Imperial and Common Histories: The United States and Latin America during the Twentieth Century

AHA Session 179
Conference on Latin American History 52
Saturday, January 5, 2013: 11:30 AM-1:30 PM
Southdown Room (Sheraton New Orleans)
Chair:
Jose Luis Ramos, University of Chicago
Comment:
Mauricio Tenorio, University of Chicago

Session Abstract

This panel approaches U.S.-Latin American relations during the 20th century as simultaneously imperial and transnational histories. While older approaches tended to emphasize U.S. power and reduce the agency of Latin Americans, recent works have shifted towards transnational approaches and topics that tend to underplay or ignore the role of U.S. power. In response, our panel examines the relationship, tensions, and intersection between imperialism and the development of common politics, economics, and cultures.

Because the multitude of U.S.-Latin American histories cannot be generalized, this panel offers different ways to make sense of the alternative histories of U.S.-Latin American relations. Through political, economic, and cultural contact zones, the presenters explore the changing meanings of sovereignty; the various forms of U.S. imperialism from geo-strategy to cultural diplomacy; the varying local responses by Latin Americas, including resistance, collaboration, and adaptation; and the rise of transnational discourses and ideas, including progressive social politics, development, and human rights regimes.
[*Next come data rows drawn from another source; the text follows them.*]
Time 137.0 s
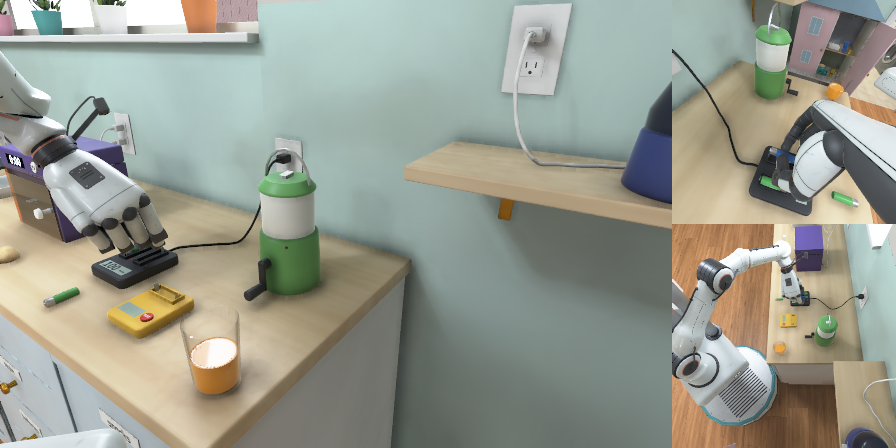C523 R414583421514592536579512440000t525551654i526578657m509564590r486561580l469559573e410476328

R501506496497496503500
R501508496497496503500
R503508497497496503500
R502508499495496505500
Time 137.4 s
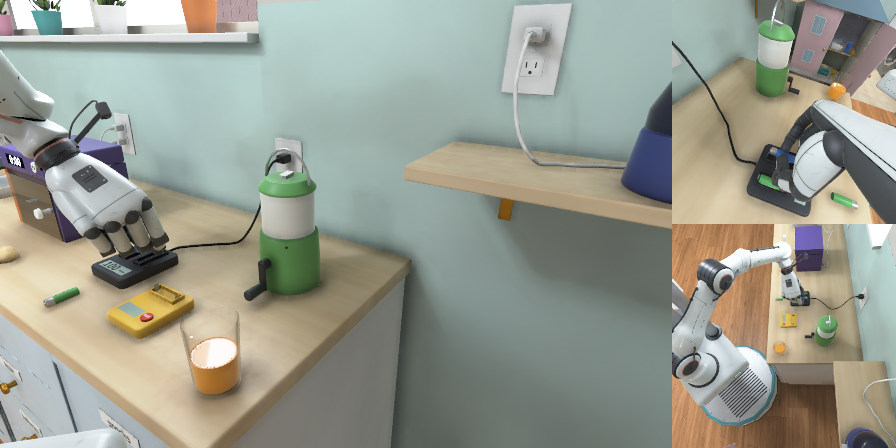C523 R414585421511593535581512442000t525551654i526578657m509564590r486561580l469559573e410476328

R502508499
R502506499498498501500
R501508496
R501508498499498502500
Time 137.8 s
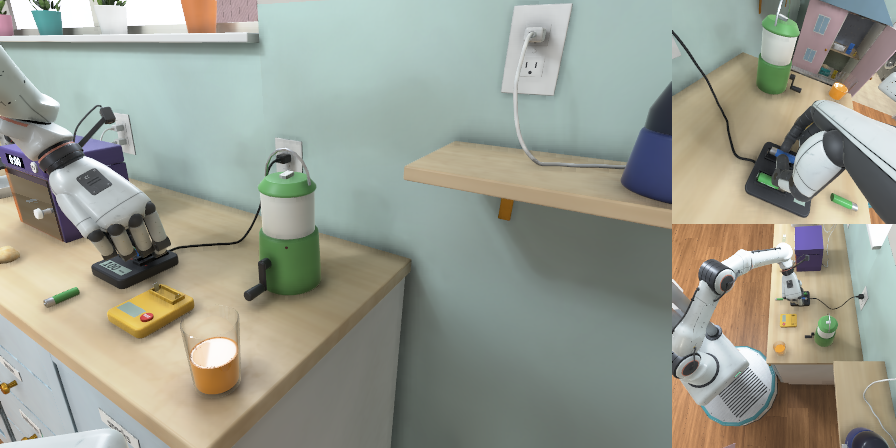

In addition, because U.S.-Latin American relations are historical, our panel addresses different periods of inter-American politics. The panel begins with the 1920s in Mexico, when modernizing revolutions challenged the pre-1919 foundations of U.S. foreign policy. The 1930s are also explored, when the U.S. became a Good Neighbor, as well as the subsequent rise of the U.S. as a political, economic, and cultural preponderant power after World War II. Inter-American politics during the Cold War and the emergence of alternative discourses of modernization are also addressed. The panel closes with politics after the Cold War.

The presenters nonetheless address these questions and periods in different ways and with varying arguments. Lisa Ubelaker presents a study of local political cultures in Brazil and Argentina through U.S. advertising. From the Good Neighbor Policy to the post-War, local cultures, economics, and politics converged in the coordination and dissemination of U.S. advertising to Latin America. In turn, these coordinated campaigns became a part of local cultural politics. The following two papers explore how local officials conceived the role of the U.S. in their developmental projects. In the case of Brazil, Rafael Ioris shows how the historic alliance between the U.S. and Brazil came under stress due to shifting commitments by the U.S. during the Cold War. In response, Brazilian officials developed alternative views of Brazilian development. As counterpoint, José Luis Ramos examines Mexican agronomy to explore how U.S. and Mexican social reformers collaborated in a shared transatlantic progressivism amidst U.S.-Mexican political tensions caused by the Mexican Revolution, challenging interpretations of U.S.-Mexican history. Finally, Ann Schneider considers how the recent international turn toward accountability for human rights violations has shaped aspects of U.S. immigration law and invoked competing narratives of U.S.-Latin American histories. Taken together, this panel argues for a U.S.-Latin American history that at once accounts for the transnational without avoiding the imperial, and yet examines the imperial without ignoring the common histories of the Americas.